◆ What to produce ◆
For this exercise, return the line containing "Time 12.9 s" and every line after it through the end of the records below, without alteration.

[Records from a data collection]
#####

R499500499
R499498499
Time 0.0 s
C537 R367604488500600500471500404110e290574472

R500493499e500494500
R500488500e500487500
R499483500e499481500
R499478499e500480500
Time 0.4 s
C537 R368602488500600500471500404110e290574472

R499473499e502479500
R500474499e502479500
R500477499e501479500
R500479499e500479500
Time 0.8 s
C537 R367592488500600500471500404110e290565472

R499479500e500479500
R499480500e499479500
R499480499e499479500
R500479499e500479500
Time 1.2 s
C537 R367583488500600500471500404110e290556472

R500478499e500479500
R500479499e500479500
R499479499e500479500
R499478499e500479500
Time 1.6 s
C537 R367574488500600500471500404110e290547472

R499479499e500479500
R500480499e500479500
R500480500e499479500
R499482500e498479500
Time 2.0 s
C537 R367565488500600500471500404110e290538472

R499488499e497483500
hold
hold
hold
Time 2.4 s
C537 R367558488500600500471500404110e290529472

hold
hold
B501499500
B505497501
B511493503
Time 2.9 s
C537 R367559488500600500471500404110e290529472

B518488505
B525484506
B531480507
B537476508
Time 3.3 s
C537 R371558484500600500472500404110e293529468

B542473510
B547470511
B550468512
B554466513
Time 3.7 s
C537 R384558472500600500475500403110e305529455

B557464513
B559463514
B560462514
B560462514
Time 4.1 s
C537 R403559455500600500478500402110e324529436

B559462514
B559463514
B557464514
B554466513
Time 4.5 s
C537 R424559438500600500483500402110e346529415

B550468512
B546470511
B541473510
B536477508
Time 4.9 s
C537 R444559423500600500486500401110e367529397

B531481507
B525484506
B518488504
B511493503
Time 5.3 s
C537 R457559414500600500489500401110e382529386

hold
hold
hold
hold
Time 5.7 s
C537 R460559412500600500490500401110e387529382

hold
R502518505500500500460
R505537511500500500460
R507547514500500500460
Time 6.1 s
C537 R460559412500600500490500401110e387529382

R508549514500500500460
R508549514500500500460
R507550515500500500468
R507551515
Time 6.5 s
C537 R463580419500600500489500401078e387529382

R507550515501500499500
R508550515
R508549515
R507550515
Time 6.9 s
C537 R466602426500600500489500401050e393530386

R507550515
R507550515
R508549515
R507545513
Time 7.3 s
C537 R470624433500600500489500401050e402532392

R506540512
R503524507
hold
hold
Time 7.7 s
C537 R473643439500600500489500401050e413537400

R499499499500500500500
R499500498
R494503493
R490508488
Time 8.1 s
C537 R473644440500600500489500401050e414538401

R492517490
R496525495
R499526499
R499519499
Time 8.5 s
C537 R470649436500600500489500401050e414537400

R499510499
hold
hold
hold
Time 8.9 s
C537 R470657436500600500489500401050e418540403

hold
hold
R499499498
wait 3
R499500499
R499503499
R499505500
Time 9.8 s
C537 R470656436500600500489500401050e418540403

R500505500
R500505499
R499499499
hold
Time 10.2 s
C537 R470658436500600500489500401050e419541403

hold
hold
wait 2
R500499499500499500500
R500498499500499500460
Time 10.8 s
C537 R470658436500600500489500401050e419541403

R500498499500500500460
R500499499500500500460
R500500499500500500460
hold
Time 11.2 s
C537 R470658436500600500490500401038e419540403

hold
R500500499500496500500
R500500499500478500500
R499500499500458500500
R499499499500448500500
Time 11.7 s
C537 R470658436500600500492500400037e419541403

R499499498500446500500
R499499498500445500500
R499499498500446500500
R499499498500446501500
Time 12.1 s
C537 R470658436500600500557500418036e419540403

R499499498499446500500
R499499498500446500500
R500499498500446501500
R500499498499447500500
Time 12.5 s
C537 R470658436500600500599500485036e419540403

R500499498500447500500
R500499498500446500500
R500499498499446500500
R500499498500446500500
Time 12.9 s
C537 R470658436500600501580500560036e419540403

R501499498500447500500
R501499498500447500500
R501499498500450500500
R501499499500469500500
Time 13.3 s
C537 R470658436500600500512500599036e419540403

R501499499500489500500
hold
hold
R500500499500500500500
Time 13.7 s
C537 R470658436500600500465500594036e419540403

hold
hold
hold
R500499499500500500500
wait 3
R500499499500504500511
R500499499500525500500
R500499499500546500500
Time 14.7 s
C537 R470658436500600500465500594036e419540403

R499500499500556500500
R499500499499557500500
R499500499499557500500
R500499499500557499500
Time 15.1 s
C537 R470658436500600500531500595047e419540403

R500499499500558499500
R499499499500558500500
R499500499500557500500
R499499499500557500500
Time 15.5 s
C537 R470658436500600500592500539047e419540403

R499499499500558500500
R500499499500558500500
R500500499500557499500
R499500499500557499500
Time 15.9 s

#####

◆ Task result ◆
Time 12.9 s
C537 R470658436500600501580500560036e419540403

R501499498500447500500
R501499498500447500500
R501499498500450500500
R501499499500469500500
Time 13.3 s
C537 R470658436500600500512500599036e419540403

R501499499500489500500
hold
hold
R500500499500500500500
Time 13.7 s
C537 R470658436500600500465500594036e419540403

hold
hold
hold
R500499499500500500500
wait 3
R500499499500504500511
R500499499500525500500
R500499499500546500500
Time 14.7 s
C537 R470658436500600500465500594036e419540403

R499500499500556500500
R499500499499557500500
R499500499499557500500
R500499499500557499500
Time 15.1 s
C537 R470658436500600500531500595047e419540403

R500499499500558499500
R499499499500558500500
R499500499500557500500
R499499499500557500500
Time 15.5 s
C537 R470658436500600500592500539047e419540403

R499499499500558500500
R500499499500558500500
R500500499500557499500
R499500499500557499500
Time 15.9 s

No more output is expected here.